Con todos los amigos que hablé este fin de semana, no hubo silla ni barra en que no saliera a relucir la infidelidad del novio de Tamara Falcó, lo que demuestra la verdad del concepto freudiano de «pulsión escópica» del ser humano o el goce que produce mirar por el ojo de la cerradura y espiar la vida del otro.
Da igual quien sea, el vecino o la Presley, el goce está en la comparación de la vida del otro con la de uno. Interesa como viven, cómo disfrutan y cómo padecen, no sólo por la historia en sí que puede ser más o menos apasionante, sino porque mirando la vida del otro se activan las llamadas «neuronas espejo» que nos hacen sentir lo que siente y eso a veces asusta y otras coloca.
Toda aquel o aquella que haya sufrido el desengaño amoroso de una infidelidad inesperada se sentirá concernido en la historia de Tamara, y me temo que somos la mayoría.
¿Sufre como yo sufro?¿será capaz de perdonarlo?¿caerá en un pozo depresivo que eclipsará su glamur?

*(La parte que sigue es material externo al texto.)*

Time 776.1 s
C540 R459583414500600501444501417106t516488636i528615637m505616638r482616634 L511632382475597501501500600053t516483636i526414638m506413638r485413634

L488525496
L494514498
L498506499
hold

En los corrillos que asistí cada uno expresaba su opinión y casi todos empatizaban emocionalmente con Tamara reverberando en su pena, su frustración y un dolor empapado de culpa por no haber atendido las verdades de su madre-que de eso sabe largo- que la advirtió repetidamente. Pero el amor es ciego.
A mí me interesa más el ex pretendiente. Iñigo Onieva es un ejemplar de una subespecie humana legendaria: el pijus magnificus en su variedad de empresario de la noche con muchos efectos especiales y seguridad en sí mismo.
Pobre Iñigo, los pijus magnificus como él siempre pierden su gran oportunidad por no pararse a pensar un poco y guardarse la gallarda.
No contaba con que Tamara tiene fe y eso alivia mucho.